On Formative Experiences

I’m originally from Newark, New Jersey. My mom immigrated to the U.S. from Brazil in the ‘80s. We grew up in a mixed-language household, toggling between English and Portuguese. In middle and high school, my soccer team used to bounce between a combo of English, Spanish, and Portuguese both at practice and in games. We used our diversity of backgrounds as a competitive advantage.

On Career Insights

After college, I did a fellowship with Venture for America, which places recent college graduates in startups in cities that need job creation. My first job was with a pre-series A company in the EdFinTech space. There, my skills grew both wide and deep as some days we moved office furniture, some days we built software, and some days we spent the whole day getting customers rocking and rolling. 

Soon after, I discovered dbt. I was person #52 in the dbt Slack channel. As I became a better data engineer, I’ve tried to make dbt and data better, too. I’ve contributed to dbt core, the dbt-utils package, and together with my former GitLab colleague Taylor Murphy, we contributed our own dbt package. 

In 2018, I joined GitLab as their first data analyst. After moving into a data engineering role, I spent 6 months as interim Chief of Staff to the CEO before joining the Chief of Staff team. It was an incredible learning experience, and I loved every minute of it.  
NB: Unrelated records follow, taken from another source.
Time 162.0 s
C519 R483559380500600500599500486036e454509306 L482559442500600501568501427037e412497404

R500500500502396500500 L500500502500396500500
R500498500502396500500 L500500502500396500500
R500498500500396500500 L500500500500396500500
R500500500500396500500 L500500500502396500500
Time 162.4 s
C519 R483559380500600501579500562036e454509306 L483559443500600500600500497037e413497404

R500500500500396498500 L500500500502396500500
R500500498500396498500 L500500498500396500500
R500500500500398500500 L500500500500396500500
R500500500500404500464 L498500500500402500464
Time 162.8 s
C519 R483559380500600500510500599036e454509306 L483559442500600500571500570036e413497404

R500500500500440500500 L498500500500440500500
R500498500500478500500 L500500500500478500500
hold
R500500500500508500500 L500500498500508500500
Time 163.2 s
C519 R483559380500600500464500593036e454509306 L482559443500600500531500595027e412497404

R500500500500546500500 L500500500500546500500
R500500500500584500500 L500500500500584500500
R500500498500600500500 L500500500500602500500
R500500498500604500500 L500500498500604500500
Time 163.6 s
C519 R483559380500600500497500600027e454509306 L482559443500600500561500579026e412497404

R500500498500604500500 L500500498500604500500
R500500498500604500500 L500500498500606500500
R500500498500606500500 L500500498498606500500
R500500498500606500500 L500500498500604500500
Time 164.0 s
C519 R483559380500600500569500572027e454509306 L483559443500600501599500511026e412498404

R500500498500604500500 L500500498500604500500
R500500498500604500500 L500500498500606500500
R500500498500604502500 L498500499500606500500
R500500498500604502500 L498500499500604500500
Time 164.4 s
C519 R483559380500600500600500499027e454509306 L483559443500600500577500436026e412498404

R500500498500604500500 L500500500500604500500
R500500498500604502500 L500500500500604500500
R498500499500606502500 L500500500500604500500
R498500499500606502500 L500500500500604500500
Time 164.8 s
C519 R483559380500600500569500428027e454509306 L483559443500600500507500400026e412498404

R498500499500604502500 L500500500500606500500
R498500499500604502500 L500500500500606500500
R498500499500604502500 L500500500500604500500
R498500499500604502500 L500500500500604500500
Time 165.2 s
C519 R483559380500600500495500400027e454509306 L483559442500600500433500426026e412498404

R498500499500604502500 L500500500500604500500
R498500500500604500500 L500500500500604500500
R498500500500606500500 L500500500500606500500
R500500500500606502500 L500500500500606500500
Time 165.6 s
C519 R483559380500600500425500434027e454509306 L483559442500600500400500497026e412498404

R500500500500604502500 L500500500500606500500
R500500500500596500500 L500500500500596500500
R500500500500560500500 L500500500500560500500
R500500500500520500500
After GitLab, I built the data organization at Netlify. I’m most proud of how diverse my team was there. We were a mostly female engineering team, half were LGBTQ, we had multiple people of color and two deaf team members. I worked hard to make it an inclusive environment and as a result, we were an incredibly high-performing team. We were able to successfully imbue a culture of data at Netlify, in a way that never existed prior, in large part because of the executive support of Dalia Havens and Elena Verna. You can have the best tech in the world, but all the hardest problems are people-related. Having champions who give you candid feedback and advocate for your work is so important to professional development. I hope my nine direct reports would say the same about me.

On Getting into Data

I studied political science in college. My senior thesis was about the gender composition of social groups and how that affects political engagement. I didn’t know this at the time, but I was already doing data analysis back then if you just remove the domain of politics from the equation. I used R as the language for my thesis, which is actually what helped me get my first job in tech. 

Later on, in my career, I realized that the hardest problems in data are more people-oriented than technical. How do you build happy, productive data teams that won’t churn? How do you establish a framework for thinking about future data work?  

In 2020, I gave a talk at Coalesce with my colleague Taylor Murphy (we’re a good team) around running your data team as a product team. We got so much incredible feedback from that talk and that was the first time I felt like the ideas that seemed straightforward to me were a big paradigm shift for others in the community. I had a similar experience in 2021, where I presented a team on Breaking Your Data Team out of the Service Trap, and I received similar feedback. 

Most data teams are failing, and I’m not sure most people know what to do about it. But, it’s terrible for the industry. Today, all companies are data companies, but without drastically shifting the paradigm of how people work- of how data teams are run and interact with the organization- we’ll find frustrated leaders who don’t feel any more data-informed than they did five years ago. 

One specific thing I care a lot about is data management. How do we build data leaders? People come into data, have no career advancement, so they move on out. We are churning data people more quickly than we can build them. This came from having spent so much of my career reporting to someone who didn’t understand my job and didn’t understand what they were asking of me. Data people need to have data managers who can help grow and build data careers and data opportunities.

On Working with Amplify

Sarah first introduced me to Amplify. I came to appreciate the Amplify vision for the space, the thoughtfulness of the Partners, and the care for the ecosystem. I believe the best- and most profitable- work is done with wholeheartedness. I loved that so many of the companies that I was closely watching for how the data space was going to evolve were already in the Amplify portfolio.

Now, as a team member, I’m excited for the myriad of ways I get to help those same portfolio companies grow and evolve.  From building effective data teams to building tools that help those data teams thrive, and a wide spectrum of data strategy problems in between, I’m here to support founders and team members with nuanced conversations. All of these are hard problems and there isn’t a one-size-fits-all playbook, but there are common pitfalls that can be avoided.

Founders can expect me to always be up for having thoughtful conversations about how to best measure success with data, the latest meme making its way through data Twitter or the pros and cons of a given metric. I promise to show up on time- and end on time- but be incredibly present every minute in between.  

If we’re meeting, there’s a high probability that my dog makes an appearance in the background (the OG coworker) and a 50/50 probability that I’m sitting on my patio. 

Don’t be surprised if I am staring down most of the time – I’m usually scribbling cursive notes with pen and paper.

On Life Outside of Work

Outside of work, in the mornings, I can usually be found enjoying my patio with a good book and a big cup of black coffee; in the afternoons, I am probably chasing my son or dog. My ideal Saturday is spent watching Army Football in good company, grilling burgers on the Blackstone, and munching on a charcuterie board throughout the game. After years of CrossFit PRs, I transitioned to spectator and can now be found starting most mornings on my Peloton.